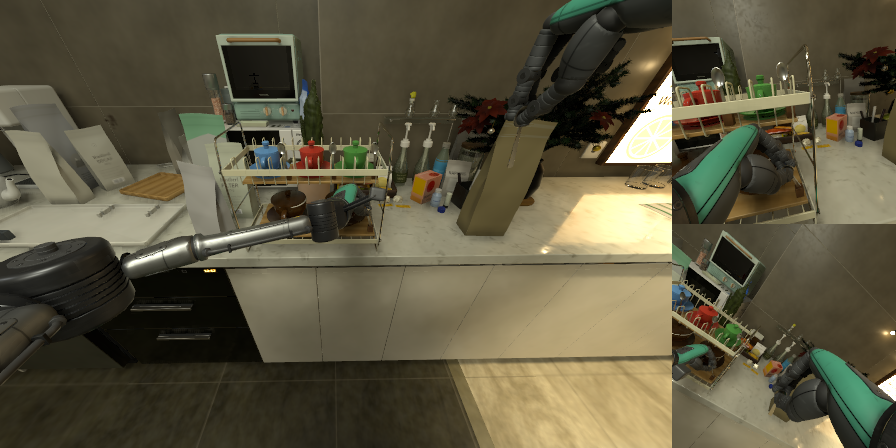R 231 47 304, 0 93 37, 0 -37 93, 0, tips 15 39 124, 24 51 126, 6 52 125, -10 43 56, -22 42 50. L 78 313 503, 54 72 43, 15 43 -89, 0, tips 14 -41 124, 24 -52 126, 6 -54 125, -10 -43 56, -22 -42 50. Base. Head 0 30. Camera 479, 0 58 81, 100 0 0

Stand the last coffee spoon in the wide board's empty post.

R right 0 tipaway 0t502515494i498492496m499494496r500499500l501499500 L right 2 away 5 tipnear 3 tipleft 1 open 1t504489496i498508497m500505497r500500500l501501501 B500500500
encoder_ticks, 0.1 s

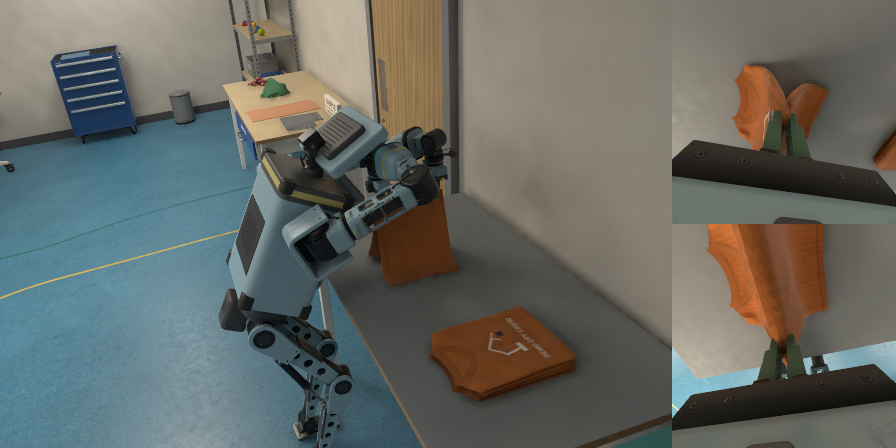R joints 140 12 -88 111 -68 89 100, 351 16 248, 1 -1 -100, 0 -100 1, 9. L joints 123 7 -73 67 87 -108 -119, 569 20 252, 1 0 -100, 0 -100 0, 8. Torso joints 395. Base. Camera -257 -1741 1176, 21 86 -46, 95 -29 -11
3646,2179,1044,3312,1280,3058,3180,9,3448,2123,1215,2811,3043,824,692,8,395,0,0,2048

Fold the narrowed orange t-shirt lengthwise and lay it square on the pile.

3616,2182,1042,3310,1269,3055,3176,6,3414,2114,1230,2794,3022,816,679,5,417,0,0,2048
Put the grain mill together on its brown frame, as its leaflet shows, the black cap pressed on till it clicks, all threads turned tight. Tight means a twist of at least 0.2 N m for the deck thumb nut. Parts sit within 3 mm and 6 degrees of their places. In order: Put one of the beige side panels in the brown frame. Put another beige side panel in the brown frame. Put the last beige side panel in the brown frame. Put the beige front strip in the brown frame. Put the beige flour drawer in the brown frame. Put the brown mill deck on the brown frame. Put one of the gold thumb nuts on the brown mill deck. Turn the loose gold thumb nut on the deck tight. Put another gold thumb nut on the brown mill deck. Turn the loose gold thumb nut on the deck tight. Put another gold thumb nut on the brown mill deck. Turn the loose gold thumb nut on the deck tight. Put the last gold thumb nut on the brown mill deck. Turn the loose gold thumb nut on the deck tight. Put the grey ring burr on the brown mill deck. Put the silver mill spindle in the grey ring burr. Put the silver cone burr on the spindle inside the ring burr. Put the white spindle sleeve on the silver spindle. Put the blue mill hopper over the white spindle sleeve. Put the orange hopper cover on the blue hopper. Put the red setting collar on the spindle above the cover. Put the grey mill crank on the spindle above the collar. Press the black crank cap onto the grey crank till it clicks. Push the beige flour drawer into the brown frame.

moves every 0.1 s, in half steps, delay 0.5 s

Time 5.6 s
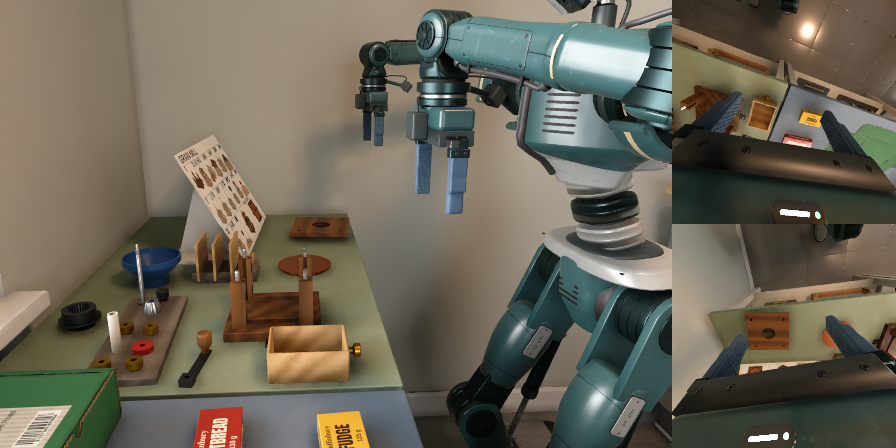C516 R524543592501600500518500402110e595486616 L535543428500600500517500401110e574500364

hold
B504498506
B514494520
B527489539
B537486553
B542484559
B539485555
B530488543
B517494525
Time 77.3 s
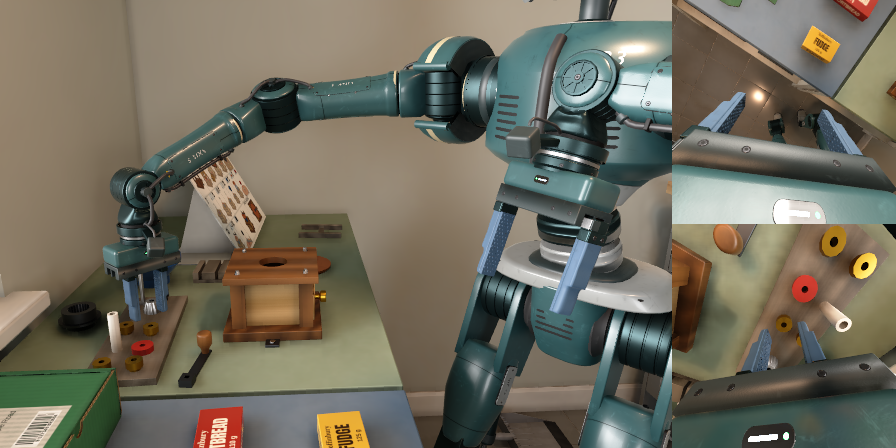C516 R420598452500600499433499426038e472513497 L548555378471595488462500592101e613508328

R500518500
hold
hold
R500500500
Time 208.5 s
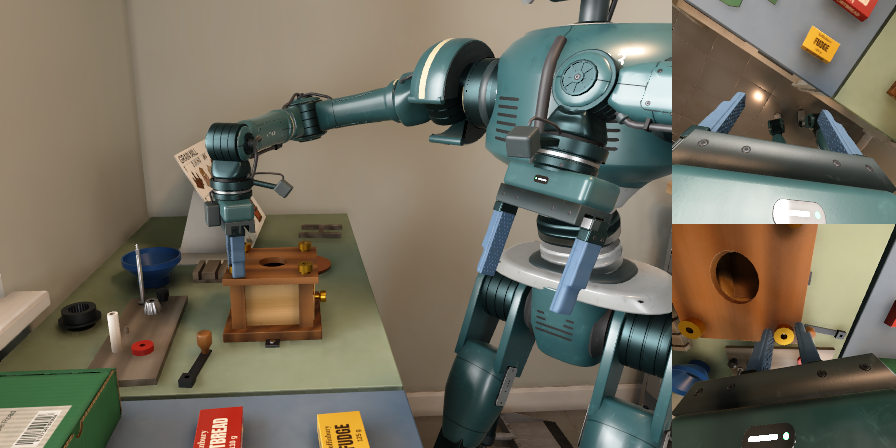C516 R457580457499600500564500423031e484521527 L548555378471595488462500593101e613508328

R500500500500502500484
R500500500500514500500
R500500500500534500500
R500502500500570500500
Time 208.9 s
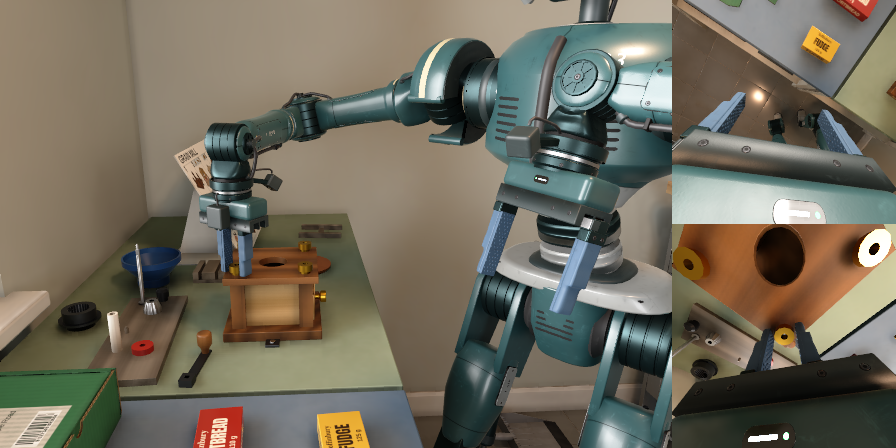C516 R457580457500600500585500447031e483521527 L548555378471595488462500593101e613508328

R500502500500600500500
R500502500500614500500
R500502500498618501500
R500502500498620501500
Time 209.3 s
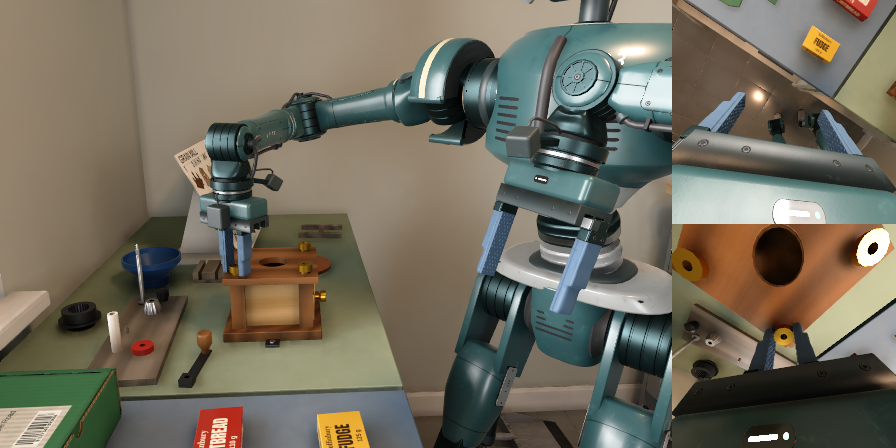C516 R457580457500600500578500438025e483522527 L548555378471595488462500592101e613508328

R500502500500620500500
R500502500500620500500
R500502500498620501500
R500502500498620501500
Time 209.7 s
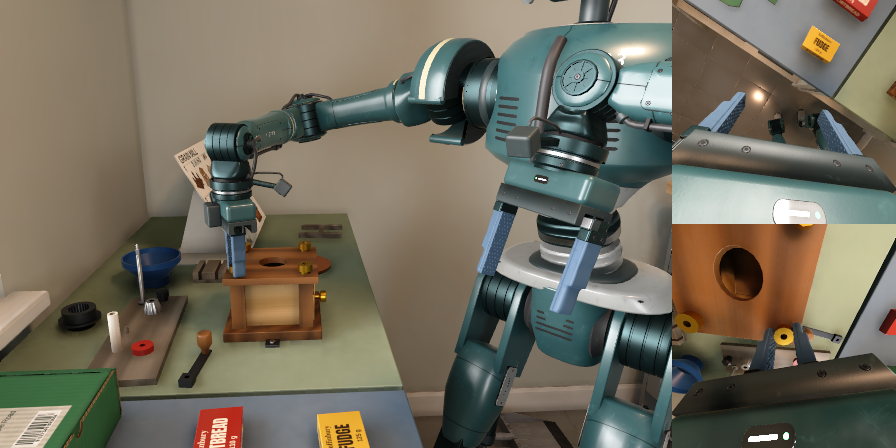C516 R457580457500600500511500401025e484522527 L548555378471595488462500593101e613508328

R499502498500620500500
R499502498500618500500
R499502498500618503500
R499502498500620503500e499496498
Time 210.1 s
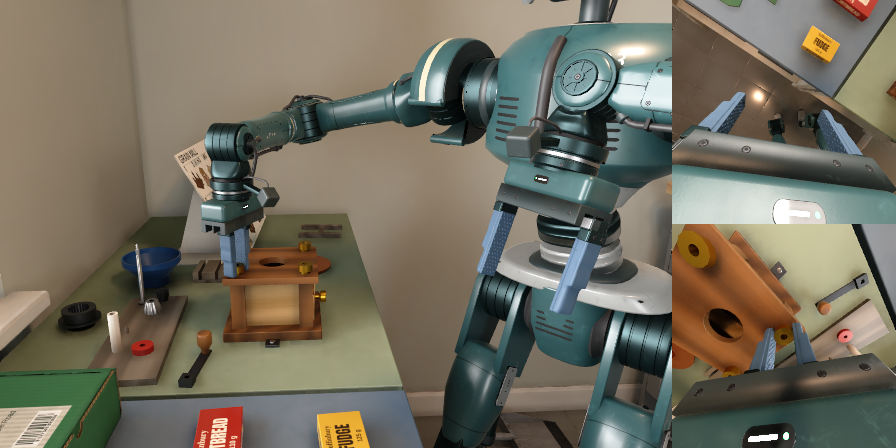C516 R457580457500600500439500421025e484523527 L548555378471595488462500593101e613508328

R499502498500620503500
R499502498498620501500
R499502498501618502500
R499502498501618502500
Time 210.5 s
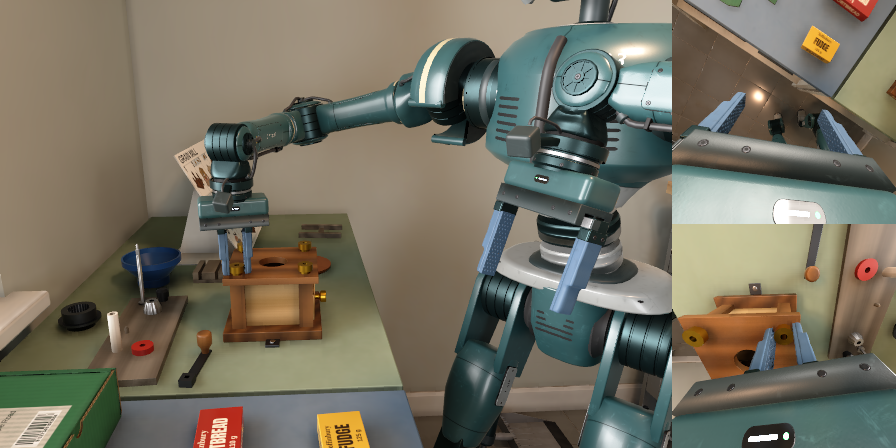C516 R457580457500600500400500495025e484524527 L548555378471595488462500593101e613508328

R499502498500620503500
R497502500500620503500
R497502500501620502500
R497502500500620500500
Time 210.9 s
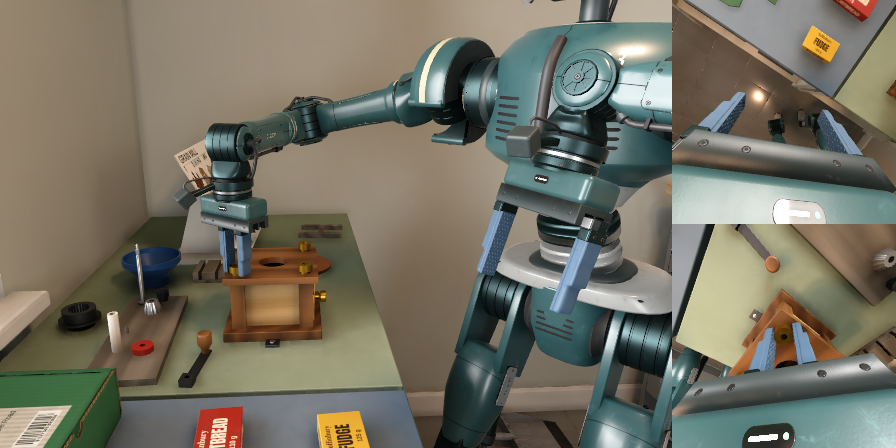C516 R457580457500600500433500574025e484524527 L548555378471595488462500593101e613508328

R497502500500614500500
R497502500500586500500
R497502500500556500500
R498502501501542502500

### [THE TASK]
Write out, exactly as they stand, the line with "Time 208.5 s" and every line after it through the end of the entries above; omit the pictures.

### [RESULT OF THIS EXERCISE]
Time 208.5 s
C516 R457580457499600500564500423031e484521527 L548555378471595488462500593101e613508328

R500500500500502500484
R500500500500514500500
R500500500500534500500
R500502500500570500500
Time 208.9 s
C516 R457580457500600500585500447031e483521527 L548555378471595488462500593101e613508328

R500502500500600500500
R500502500500614500500
R500502500498618501500
R500502500498620501500
Time 209.3 s
C516 R457580457500600500578500438025e483522527 L548555378471595488462500592101e613508328

R500502500500620500500
R500502500500620500500
R500502500498620501500
R500502500498620501500
Time 209.7 s
C516 R457580457500600500511500401025e484522527 L548555378471595488462500593101e613508328

R499502498500620500500
R499502498500618500500
R499502498500618503500
R499502498500620503500e499496498
Time 210.1 s
C516 R457580457500600500439500421025e484523527 L548555378471595488462500593101e613508328

R499502498500620503500
R499502498498620501500
R499502498501618502500
R499502498501618502500
Time 210.5 s
C516 R457580457500600500400500495025e484524527 L548555378471595488462500593101e613508328

R499502498500620503500
R497502500500620503500
R497502500501620502500
R497502500500620500500
Time 210.9 s
C516 R457580457500600500433500574025e484524527 L548555378471595488462500593101e613508328

R497502500500614500500
R497502500500586500500
R497502500500556500500
R498502501501542502500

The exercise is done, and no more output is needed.